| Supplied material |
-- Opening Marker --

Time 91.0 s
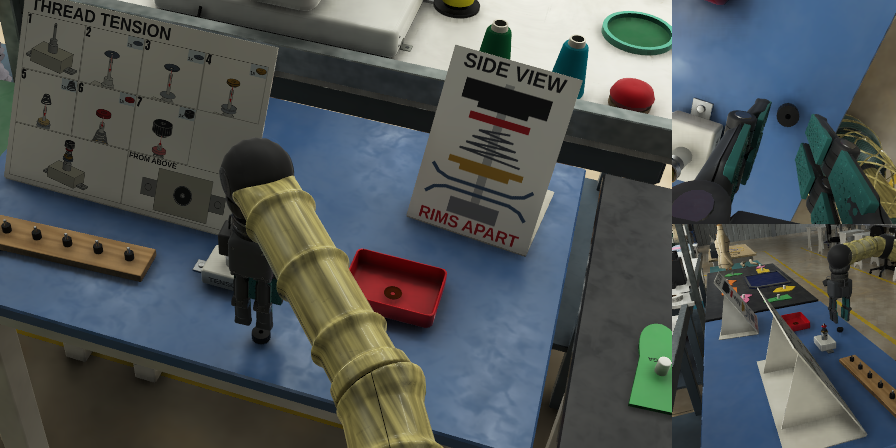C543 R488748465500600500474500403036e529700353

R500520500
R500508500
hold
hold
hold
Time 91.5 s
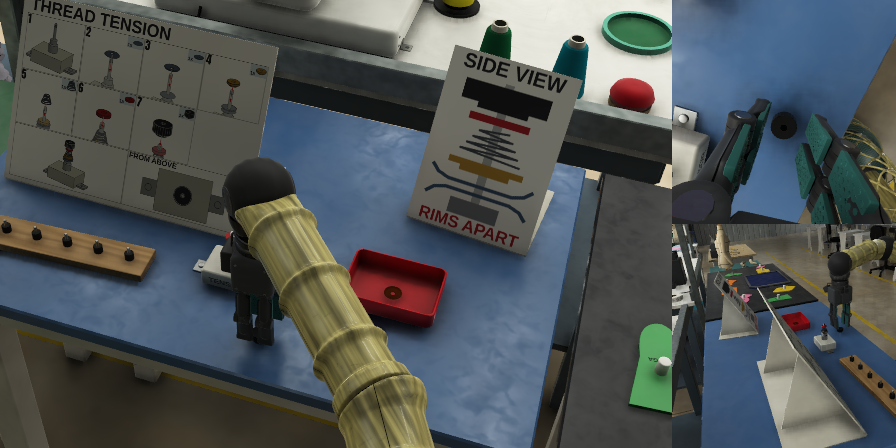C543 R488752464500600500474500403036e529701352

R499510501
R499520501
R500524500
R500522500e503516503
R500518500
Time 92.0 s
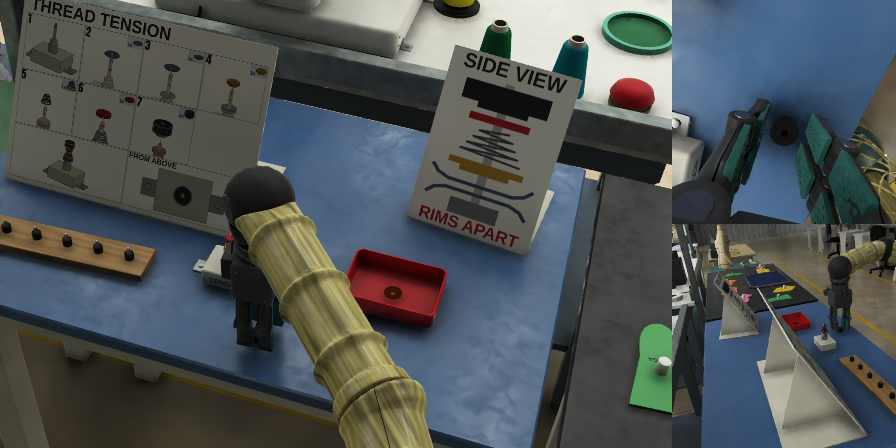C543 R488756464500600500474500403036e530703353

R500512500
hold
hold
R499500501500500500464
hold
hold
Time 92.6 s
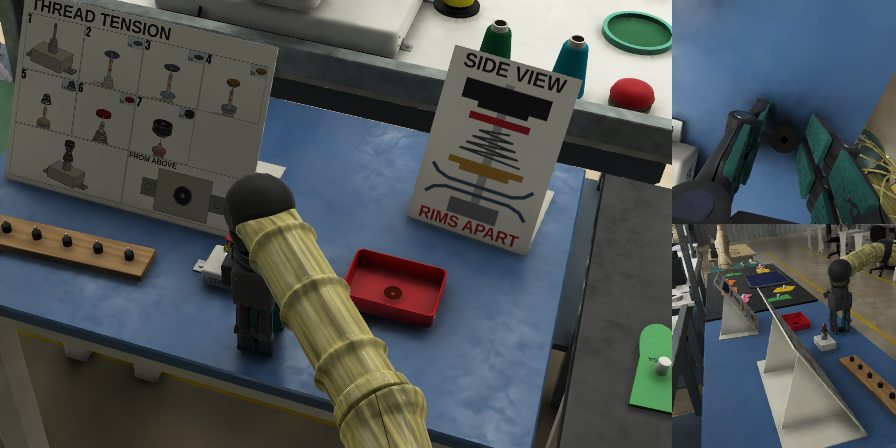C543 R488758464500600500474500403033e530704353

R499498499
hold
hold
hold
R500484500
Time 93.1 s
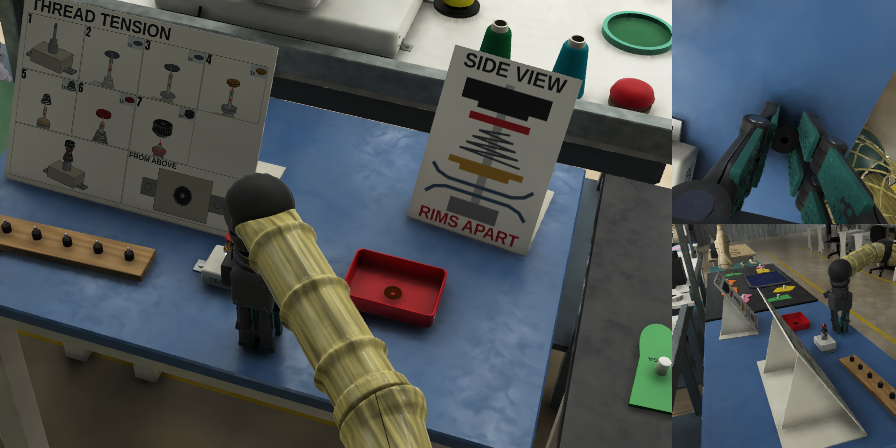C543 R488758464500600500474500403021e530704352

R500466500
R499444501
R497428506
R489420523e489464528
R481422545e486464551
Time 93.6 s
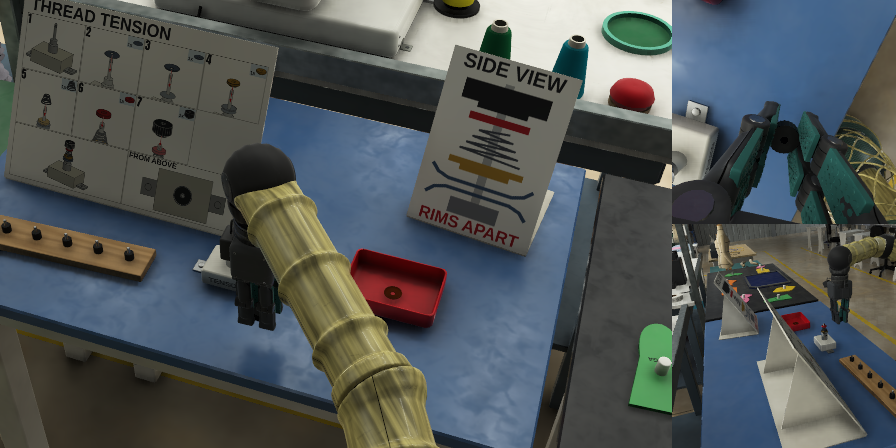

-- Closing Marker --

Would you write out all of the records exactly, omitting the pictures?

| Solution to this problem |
Time 91.0 s
C543 R488748465500600500474500403036e529700353

R500520500
R500508500
hold
hold
hold
Time 91.5 s
C543 R488752464500600500474500403036e529701352

R499510501
R499520501
R500524500
R500522500e503516503
R500518500
Time 92.0 s
C543 R488756464500600500474500403036e530703353

R500512500
hold
hold
R499500501500500500464
hold
hold
Time 92.6 s
C543 R488758464500600500474500403033e530704353

R499498499
hold
hold
hold
R500484500
Time 93.1 s
C543 R488758464500600500474500403021e530704352

R500466500
R499444501
R497428506
R489420523e489464528
R481422545e486464551
Time 93.6 s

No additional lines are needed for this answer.